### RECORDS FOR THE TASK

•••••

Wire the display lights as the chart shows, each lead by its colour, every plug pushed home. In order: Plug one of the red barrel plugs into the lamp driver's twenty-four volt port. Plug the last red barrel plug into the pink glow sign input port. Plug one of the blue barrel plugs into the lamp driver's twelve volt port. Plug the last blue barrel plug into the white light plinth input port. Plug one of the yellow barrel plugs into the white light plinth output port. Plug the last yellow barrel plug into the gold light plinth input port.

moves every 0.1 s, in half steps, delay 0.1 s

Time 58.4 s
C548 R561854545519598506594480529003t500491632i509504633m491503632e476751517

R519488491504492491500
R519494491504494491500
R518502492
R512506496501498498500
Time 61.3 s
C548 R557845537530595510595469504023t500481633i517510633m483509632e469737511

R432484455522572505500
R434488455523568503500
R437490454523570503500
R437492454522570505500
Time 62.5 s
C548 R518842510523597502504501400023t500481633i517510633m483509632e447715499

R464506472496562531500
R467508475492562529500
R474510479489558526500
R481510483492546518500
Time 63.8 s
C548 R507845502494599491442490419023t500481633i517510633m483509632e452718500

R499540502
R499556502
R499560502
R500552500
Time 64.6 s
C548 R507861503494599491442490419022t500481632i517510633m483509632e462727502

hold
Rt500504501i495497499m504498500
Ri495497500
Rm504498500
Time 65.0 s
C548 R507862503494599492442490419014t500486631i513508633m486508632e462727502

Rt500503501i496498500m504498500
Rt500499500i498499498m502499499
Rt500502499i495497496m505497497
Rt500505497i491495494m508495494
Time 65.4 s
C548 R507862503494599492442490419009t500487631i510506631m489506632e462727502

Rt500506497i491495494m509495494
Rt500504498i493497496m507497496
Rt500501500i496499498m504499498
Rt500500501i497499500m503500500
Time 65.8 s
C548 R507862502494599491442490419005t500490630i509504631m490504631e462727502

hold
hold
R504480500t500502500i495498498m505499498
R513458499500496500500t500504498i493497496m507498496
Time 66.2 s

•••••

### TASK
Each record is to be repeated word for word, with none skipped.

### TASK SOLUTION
Wire the display lights as the chart shows, each lead by its colour, every plug pushed home. In order: Plug one of the red barrel plugs into the lamp driver's twenty-four volt port. Plug the last red barrel plug into the pink glow sign input port. Plug one of the blue barrel plugs into the lamp driver's twelve volt port. Plug the last blue barrel plug into the white light plinth input port. Plug one of the yellow barrel plugs into the white light plinth output port. Plug the last yellow barrel plug into the gold light plinth input port.

moves every 0.1 s, in half steps, delay 0.1 s

Time 58.4 s
C548 R561854545519598506594480529003t500491632i509504633m491503632e476751517

R519488491504492491500
R519494491504494491500
R518502492
R512506496501498498500
Time 61.3 s
C548 R557845537530595510595469504023t500481633i517510633m483509632e469737511

R432484455522572505500
R434488455523568503500
R437490454523570503500
R437492454522570505500
Time 62.5 s
C548 R518842510523597502504501400023t500481633i517510633m483509632e447715499

R464506472496562531500
R467508475492562529500
R474510479489558526500
R481510483492546518500
Time 63.8 s
C548 R507845502494599491442490419023t500481633i517510633m483509632e452718500

R499540502
R499556502
R499560502
R500552500
Time 64.6 s
C548 R507861503494599491442490419022t500481632i517510633m483509632e462727502

hold
Rt500504501i495497499m504498500
Ri495497500
Rm504498500
Time 65.0 s
C548 R507862503494599492442490419014t500486631i513508633m486508632e462727502

Rt500503501i496498500m504498500
Rt500499500i498499498m502499499
Rt500502499i495497496m505497497
Rt500505497i491495494m508495494
Time 65.4 s
C548 R507862503494599492442490419009t500487631i510506631m489506632e462727502

Rt500506497i491495494m509495494
Rt500504498i493497496m507497496
Rt500501500i496499498m504499498
Rt500500501i497499500m503500500
Time 65.8 s
C548 R507862502494599491442490419005t500490630i509504631m490504631e462727502

hold
hold
R504480500t500502500i495498498m505499498
R513458499500496500500t500504498i493497496m507498496
Time 66.2 s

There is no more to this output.